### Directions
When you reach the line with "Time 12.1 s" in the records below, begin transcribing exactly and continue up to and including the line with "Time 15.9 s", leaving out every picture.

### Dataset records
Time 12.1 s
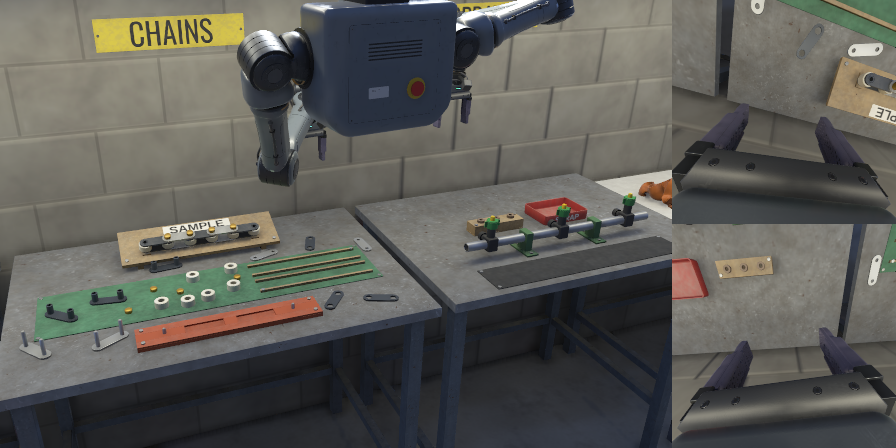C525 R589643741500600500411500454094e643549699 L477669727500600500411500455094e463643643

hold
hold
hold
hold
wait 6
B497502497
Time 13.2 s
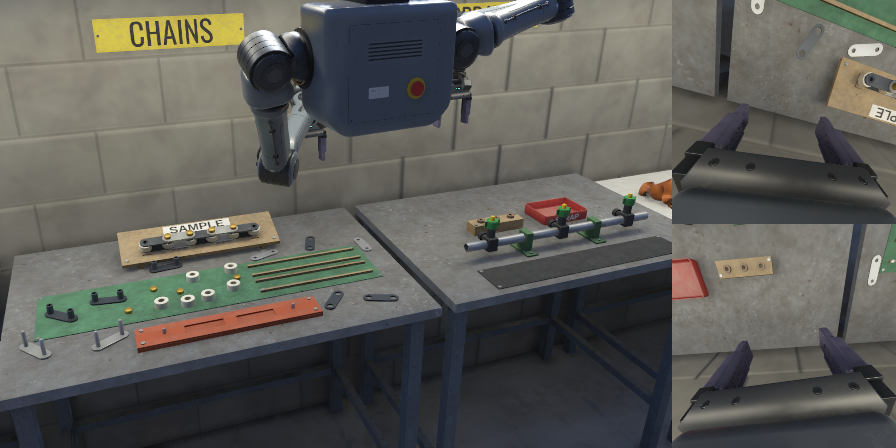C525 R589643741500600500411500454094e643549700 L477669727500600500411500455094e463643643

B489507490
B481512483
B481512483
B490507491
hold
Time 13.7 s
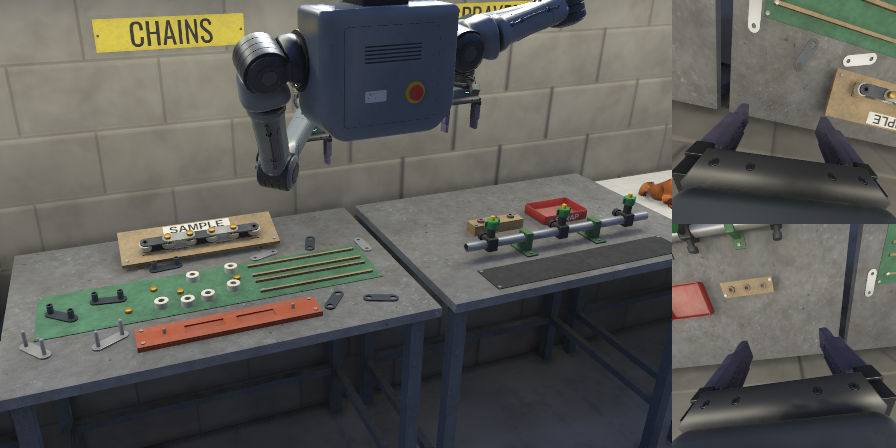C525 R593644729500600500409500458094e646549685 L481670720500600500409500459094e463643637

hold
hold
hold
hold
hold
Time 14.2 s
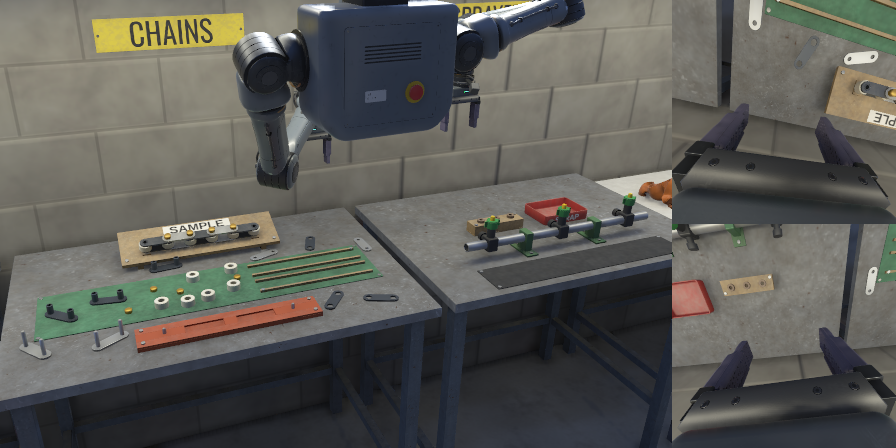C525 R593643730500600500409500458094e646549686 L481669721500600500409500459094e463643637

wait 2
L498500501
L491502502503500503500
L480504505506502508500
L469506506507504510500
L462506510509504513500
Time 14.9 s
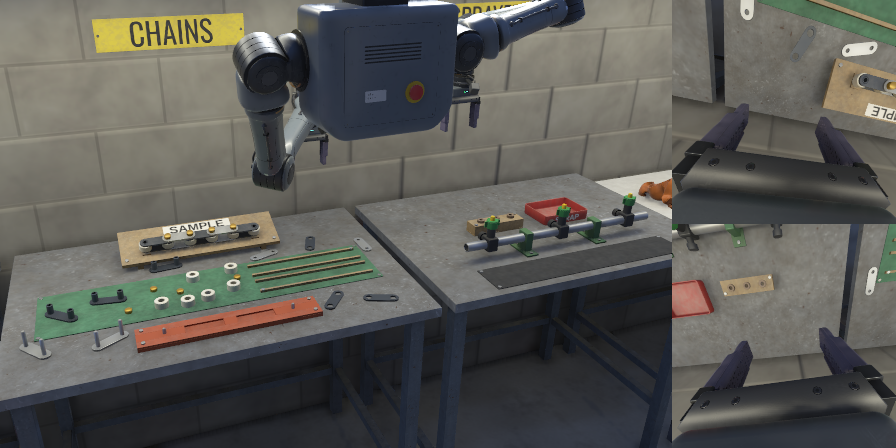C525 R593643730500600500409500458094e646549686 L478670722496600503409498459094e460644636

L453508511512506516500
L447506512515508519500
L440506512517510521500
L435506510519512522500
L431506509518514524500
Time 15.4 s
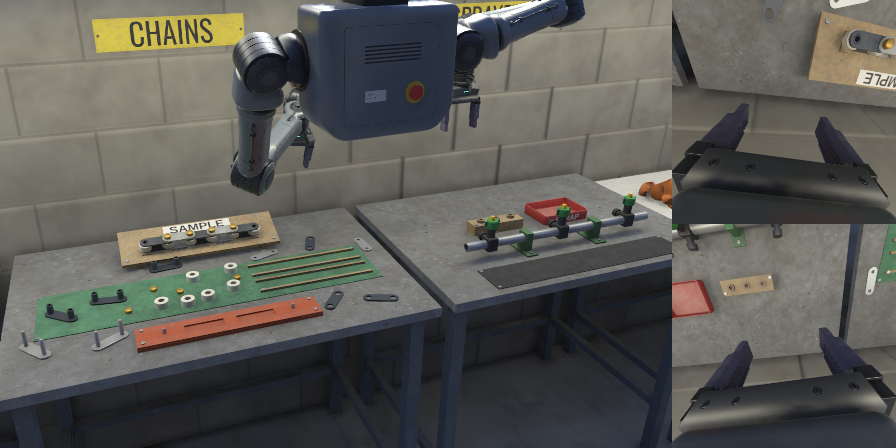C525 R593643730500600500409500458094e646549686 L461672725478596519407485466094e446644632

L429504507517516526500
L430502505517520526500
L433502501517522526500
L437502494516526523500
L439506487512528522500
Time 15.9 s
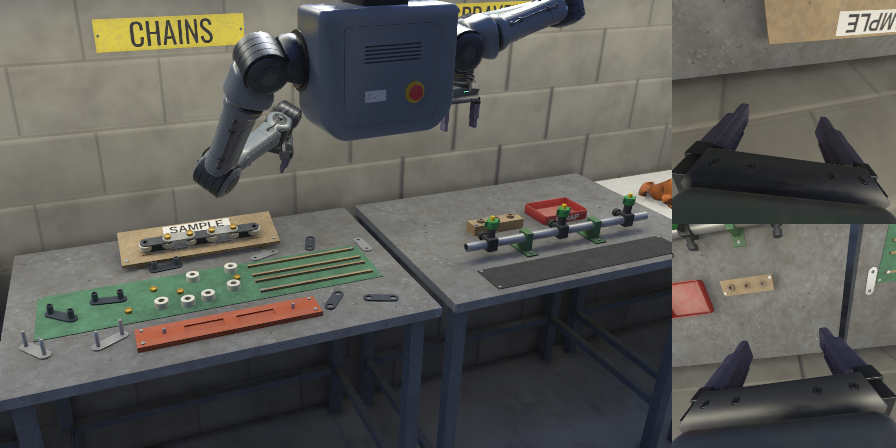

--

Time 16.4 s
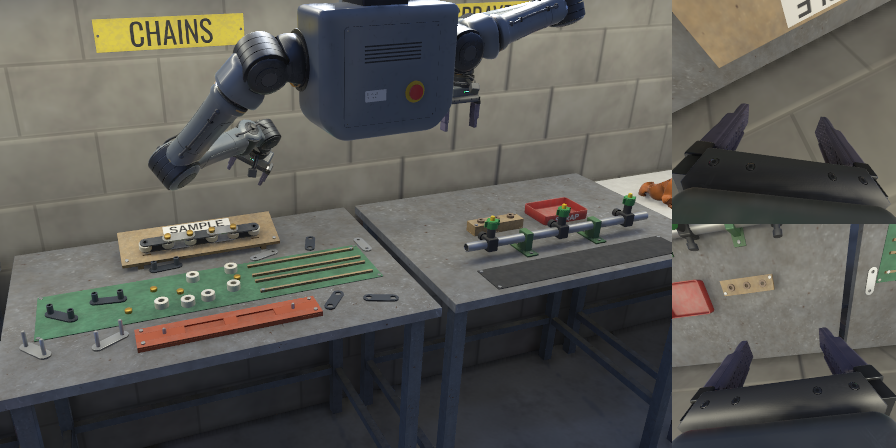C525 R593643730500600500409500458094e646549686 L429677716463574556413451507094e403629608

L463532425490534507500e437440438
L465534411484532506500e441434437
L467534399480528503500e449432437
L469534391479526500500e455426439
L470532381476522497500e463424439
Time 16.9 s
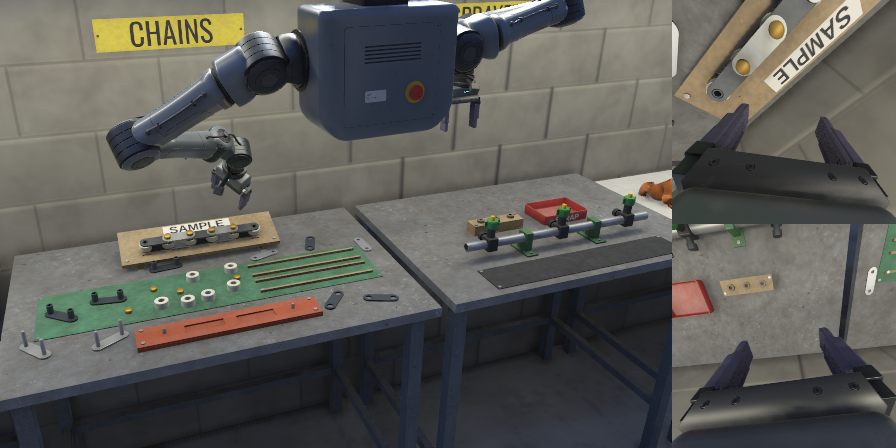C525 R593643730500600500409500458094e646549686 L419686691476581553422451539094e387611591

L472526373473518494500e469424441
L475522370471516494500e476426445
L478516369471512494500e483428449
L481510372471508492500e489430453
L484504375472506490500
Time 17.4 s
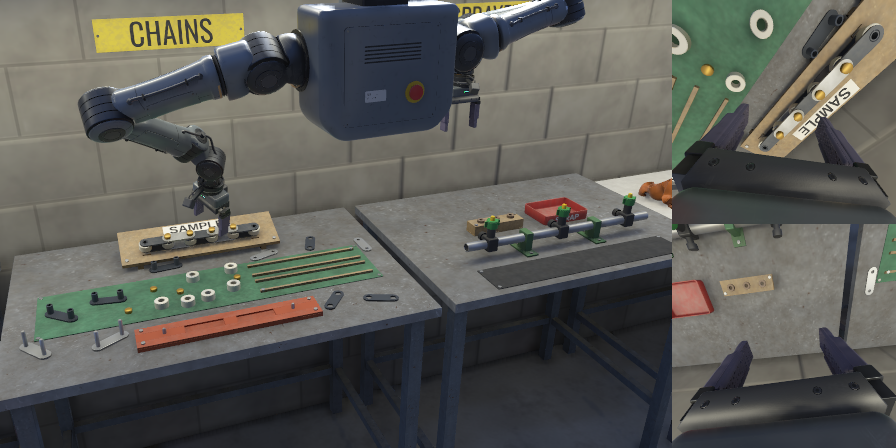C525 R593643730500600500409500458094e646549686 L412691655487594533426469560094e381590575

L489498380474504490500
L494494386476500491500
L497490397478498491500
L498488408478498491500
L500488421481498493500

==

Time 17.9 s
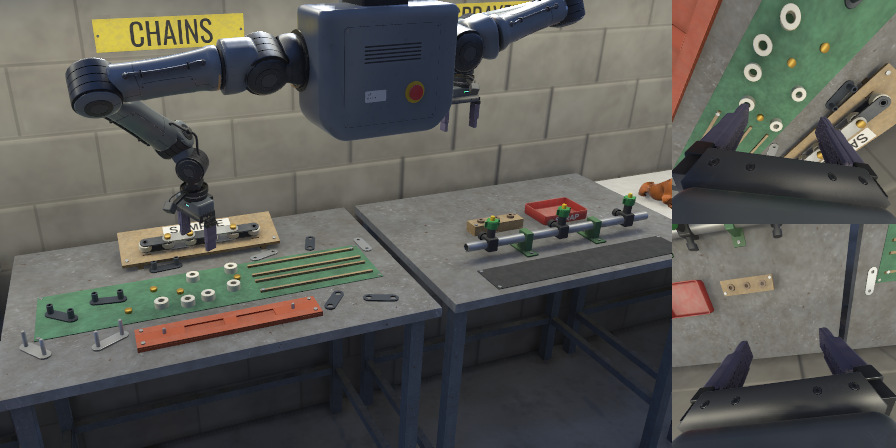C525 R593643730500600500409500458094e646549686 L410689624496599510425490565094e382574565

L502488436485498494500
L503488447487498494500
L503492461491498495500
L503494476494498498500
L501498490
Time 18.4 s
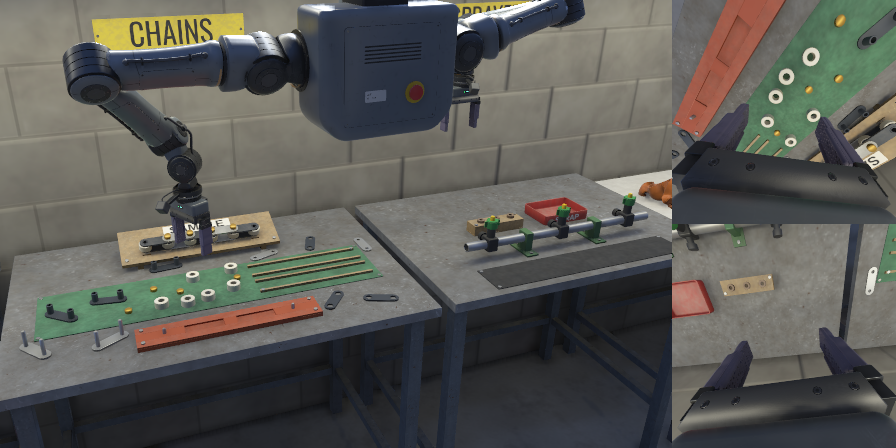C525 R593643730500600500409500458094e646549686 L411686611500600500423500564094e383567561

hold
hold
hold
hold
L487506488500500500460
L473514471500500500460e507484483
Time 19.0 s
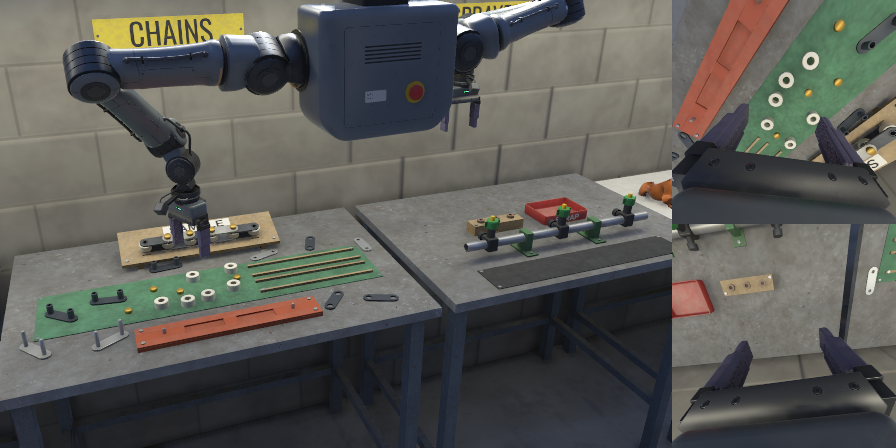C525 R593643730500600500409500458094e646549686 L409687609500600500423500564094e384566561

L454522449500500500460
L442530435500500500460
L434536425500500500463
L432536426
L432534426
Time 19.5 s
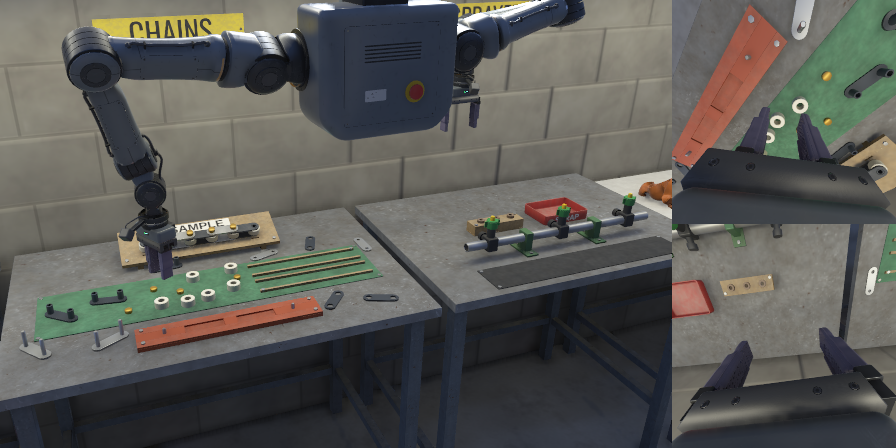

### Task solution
Time 12.1 s
C525 R589643741500600500411500454094e643549699 L477669727500600500411500455094e463643643

hold
hold
hold
hold
wait 6
B497502497
Time 13.2 s
C525 R589643741500600500411500454094e643549700 L477669727500600500411500455094e463643643

B489507490
B481512483
B481512483
B490507491
hold
Time 13.7 s
C525 R593644729500600500409500458094e646549685 L481670720500600500409500459094e463643637

hold
hold
hold
hold
hold
Time 14.2 s
C525 R593643730500600500409500458094e646549686 L481669721500600500409500459094e463643637

wait 2
L498500501
L491502502503500503500
L480504505506502508500
L469506506507504510500
L462506510509504513500
Time 14.9 s
C525 R593643730500600500409500458094e646549686 L478670722496600503409498459094e460644636

L453508511512506516500
L447506512515508519500
L440506512517510521500
L435506510519512522500
L431506509518514524500
Time 15.4 s
C525 R593643730500600500409500458094e646549686 L461672725478596519407485466094e446644632

L429504507517516526500
L430502505517520526500
L433502501517522526500
L437502494516526523500
L439506487512528522500
Time 15.9 s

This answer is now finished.